Pothana Base 300M

A 387M parameter LLaMA-style language model trained from scratch on Telugu text.

Named after Bammera Pothana, the celebrated 15th-century Telugu poet who authored the Andhra Maha Bhagavatamu.

Developed by Dvitva AI.

Model Details

Model pothana-base-300M
Architecture LLaMA (RoPE + SwiGLU + RMSNorm + GQA)
Parameters 387M (unique)
Hidden size 1024
Layers 30 unique (60 effective via weight sharing)
Attention heads 16 Q / 4 KV (Grouped Query Attention)
Intermediate size 2816
Context length 2048
Vocab size 48,000
Tokenizer SentencePiece Unigram (48K)
Training Single GPU, bf16 mixed precision
Developed by Dvitva AI

Quick Start

Using pipeline

from transformers import pipeline

pipe = pipeline("text-generation", model="dvitvaai/pothana-base-300M", trust_remote_code=True)
result = pipe("తెలుగు భాష", max_new_tokens=50, do_sample=True, temperature=0.8)
print(result[0]["generated_text"])

Note: trust_remote_code=True is required for the custom tokenizer that cleans up SentencePiece word boundary markers for readable output.

Manual loading

from transformers import AutoModelForCausalLM, AutoTokenizer
import torch

model = AutoModelForCausalLM.from_pretrained("dvitvaai/pothana-base-300M")
tokenizer = AutoTokenizer.from_pretrained("dvitvaai/pothana-base-300M", trust_remote_code=True)
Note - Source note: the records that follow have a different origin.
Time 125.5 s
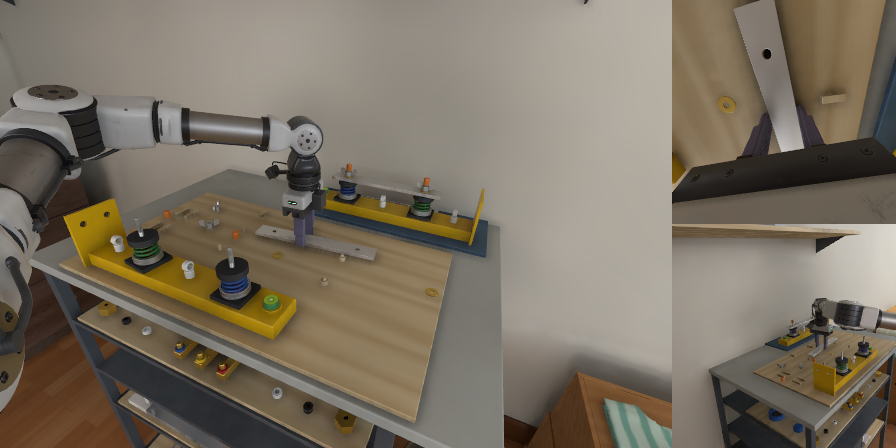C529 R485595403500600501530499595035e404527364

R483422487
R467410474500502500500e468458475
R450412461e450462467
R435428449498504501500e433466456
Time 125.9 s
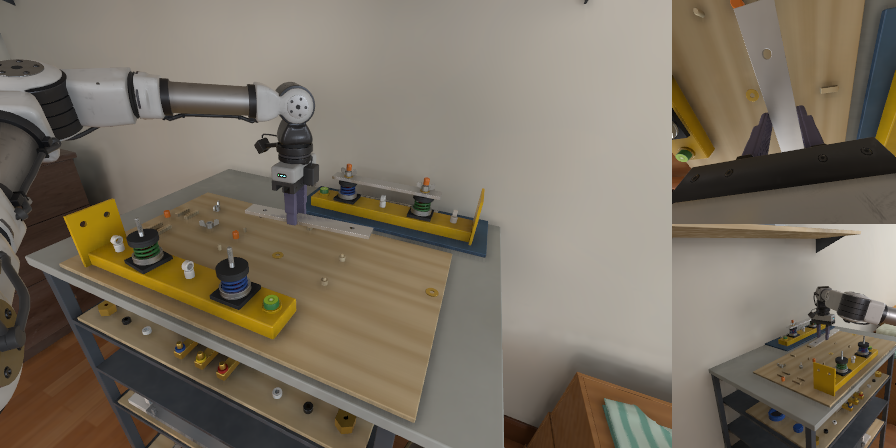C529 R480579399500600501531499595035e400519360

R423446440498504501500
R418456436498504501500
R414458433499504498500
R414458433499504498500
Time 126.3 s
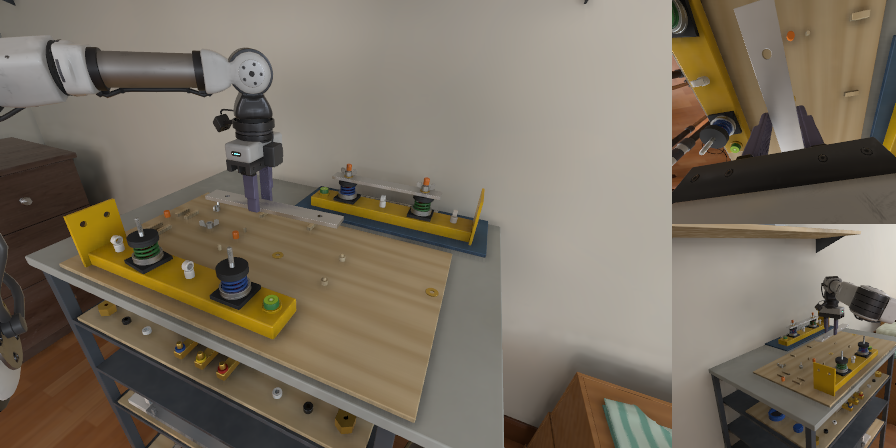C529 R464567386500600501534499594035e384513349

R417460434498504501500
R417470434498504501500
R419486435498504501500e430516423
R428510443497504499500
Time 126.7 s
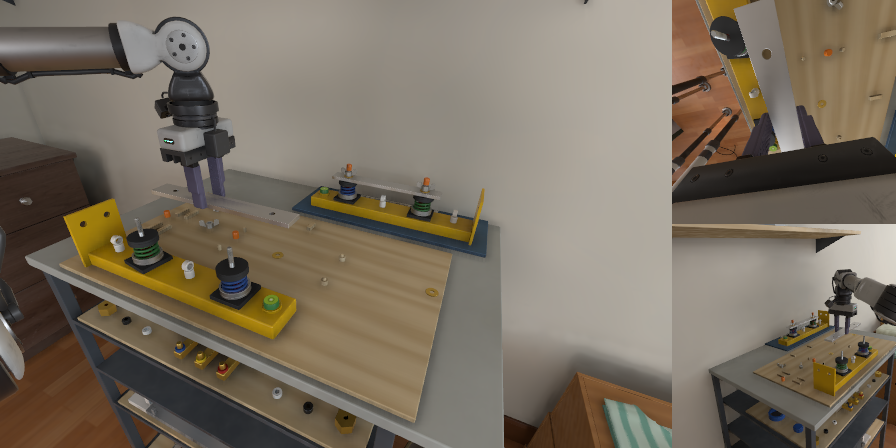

text = "తెలుగు భాష చాలా అందమైనది"
inputs = tokenizer(text, return_tensors="pt")

with torch.no_grad():
    outputs = model.generate(
        **inputs,
        max_new_tokens=100,
        temperature=0.8,
        top_k=50,
        do_sample=True,
    )

print(tokenizer.decode(outputs[0], skip_special_tokens=True))

Tokenizer

This model uses a SentencePiece Unigram tokenizer with a 48K vocabulary, trained directly on Telugu text.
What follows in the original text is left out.